Background and aims: The impact of early enteral nutrition in elective upper gastrointestinal surgery was the focus of this study, with particular reference to its feasibility and benefits.

Method: This prospective study was carried out over 2 years. The study group included 30 patients and the control group had 31patients. Twenty-two patients in each group underwent truncal vagotomy and gastrojejunostomy for chronic duodenal ulcer and gastric outlet obstruction. Eight patients in the study group and nine in the control group underwent gastrectomy for carcinoma stomach. A standard milk-based diet was initiated 12 hours after surgery through a nasojejunal tube. The patients were monitored for side effects of enteral feeding and postoperative infective complications. Nitrogen balance and nutritional parameters like the body weight, serum albumin, and serum transferrin were measured pre and postoperatively.

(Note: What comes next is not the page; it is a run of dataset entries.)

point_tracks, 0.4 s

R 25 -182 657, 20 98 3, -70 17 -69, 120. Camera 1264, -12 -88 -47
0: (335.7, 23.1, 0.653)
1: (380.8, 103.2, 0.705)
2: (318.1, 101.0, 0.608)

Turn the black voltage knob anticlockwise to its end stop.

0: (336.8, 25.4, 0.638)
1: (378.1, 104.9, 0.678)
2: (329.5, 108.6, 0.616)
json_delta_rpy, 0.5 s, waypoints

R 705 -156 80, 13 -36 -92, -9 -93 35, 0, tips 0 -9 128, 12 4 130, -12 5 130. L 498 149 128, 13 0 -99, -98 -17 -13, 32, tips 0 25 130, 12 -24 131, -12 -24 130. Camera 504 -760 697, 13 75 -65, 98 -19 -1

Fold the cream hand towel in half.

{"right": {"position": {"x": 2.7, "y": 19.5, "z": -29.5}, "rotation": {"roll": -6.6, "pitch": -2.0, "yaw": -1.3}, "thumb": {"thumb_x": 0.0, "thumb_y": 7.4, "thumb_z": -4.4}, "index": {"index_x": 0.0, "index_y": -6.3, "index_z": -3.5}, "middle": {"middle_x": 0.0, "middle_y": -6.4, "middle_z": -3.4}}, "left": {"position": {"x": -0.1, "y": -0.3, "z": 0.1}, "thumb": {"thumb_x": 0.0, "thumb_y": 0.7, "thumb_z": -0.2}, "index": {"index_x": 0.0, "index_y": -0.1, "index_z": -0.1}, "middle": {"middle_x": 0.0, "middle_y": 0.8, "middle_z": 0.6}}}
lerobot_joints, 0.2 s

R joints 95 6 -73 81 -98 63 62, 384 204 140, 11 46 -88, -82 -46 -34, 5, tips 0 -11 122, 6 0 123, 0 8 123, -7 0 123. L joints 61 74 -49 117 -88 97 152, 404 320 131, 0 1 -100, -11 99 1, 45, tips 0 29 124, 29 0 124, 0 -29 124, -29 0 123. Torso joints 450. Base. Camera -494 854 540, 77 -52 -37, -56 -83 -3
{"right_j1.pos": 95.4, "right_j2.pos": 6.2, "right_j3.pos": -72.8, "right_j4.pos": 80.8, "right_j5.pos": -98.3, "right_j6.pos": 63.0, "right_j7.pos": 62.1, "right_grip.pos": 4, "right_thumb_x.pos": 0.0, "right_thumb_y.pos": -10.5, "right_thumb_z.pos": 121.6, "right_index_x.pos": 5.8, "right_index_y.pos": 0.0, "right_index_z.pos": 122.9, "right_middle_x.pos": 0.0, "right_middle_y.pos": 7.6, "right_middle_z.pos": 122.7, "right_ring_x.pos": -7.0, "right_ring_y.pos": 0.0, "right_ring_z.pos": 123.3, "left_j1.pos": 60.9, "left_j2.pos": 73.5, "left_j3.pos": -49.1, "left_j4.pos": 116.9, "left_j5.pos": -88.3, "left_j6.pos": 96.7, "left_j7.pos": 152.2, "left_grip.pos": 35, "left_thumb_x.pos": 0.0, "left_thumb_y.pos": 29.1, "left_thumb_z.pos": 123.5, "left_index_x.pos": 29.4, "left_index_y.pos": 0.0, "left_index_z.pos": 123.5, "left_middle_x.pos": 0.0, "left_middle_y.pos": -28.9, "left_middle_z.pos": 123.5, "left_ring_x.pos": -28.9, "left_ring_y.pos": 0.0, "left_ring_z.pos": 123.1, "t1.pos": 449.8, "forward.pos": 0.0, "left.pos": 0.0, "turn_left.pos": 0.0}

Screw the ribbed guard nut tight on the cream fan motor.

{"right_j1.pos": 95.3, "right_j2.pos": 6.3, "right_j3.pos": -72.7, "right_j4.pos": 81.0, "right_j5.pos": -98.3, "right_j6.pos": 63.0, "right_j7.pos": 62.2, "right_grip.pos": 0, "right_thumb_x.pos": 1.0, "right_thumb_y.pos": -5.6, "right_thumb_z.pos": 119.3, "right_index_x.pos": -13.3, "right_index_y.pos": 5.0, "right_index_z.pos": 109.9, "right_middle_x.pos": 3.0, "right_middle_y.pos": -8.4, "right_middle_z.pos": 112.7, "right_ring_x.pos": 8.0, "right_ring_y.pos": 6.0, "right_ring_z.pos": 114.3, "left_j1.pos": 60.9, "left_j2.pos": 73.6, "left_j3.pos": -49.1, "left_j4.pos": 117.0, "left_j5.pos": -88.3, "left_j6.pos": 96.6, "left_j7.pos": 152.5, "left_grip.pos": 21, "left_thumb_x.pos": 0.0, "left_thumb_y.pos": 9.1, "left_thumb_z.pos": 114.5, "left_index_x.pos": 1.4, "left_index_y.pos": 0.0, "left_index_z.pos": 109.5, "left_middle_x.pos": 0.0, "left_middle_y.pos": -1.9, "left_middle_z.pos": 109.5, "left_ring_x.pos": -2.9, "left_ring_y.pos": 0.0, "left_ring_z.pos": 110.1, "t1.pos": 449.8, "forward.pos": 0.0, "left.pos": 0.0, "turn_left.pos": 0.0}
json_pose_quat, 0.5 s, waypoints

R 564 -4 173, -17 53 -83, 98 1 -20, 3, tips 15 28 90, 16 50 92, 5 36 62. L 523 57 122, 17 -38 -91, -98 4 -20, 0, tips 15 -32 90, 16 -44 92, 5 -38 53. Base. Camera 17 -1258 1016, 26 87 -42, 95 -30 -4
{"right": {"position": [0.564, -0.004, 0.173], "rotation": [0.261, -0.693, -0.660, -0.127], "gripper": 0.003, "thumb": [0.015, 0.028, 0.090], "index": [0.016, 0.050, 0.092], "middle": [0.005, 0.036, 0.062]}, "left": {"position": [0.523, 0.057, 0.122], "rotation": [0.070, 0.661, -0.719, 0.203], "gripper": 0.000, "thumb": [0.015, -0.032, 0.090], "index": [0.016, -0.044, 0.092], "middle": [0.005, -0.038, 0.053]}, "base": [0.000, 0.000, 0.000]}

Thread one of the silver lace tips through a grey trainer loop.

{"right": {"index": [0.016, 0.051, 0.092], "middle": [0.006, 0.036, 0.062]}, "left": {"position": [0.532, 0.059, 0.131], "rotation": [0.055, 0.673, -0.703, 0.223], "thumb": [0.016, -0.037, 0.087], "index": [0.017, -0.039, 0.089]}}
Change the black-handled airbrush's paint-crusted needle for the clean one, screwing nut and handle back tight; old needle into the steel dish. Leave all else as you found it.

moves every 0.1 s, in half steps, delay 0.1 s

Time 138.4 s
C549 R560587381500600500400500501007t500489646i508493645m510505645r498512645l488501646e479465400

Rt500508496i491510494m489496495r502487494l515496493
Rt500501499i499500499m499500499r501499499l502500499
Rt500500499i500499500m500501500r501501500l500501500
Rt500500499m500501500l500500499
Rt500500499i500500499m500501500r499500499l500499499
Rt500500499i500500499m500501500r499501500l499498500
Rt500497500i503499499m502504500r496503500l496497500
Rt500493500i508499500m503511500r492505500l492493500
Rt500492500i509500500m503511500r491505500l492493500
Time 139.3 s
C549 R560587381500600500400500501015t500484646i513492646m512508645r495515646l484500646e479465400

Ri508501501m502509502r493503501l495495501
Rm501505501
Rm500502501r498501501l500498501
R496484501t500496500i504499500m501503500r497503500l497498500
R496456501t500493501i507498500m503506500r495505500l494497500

Results: The groups were comparable with respect to age, sex, and preoperative nutritional factors like body weight, serum albumin, and serum transferrin. The return of bowel sounds and passage of flatus took place significantly earlier in the study group (1.43 vs. 2.81 days). Diarrhoea and abdominal cramps were the significant complications noted in the study group in relation to early enteral feeding. No patient required withdrawal of enteral feeds. They showed a positive nitrogen balance on the fourth postoperative day. The patients in the study group showed significant increase in the serum transferrin level compared with the preoperative level but the serum albumin level was not significantly altered.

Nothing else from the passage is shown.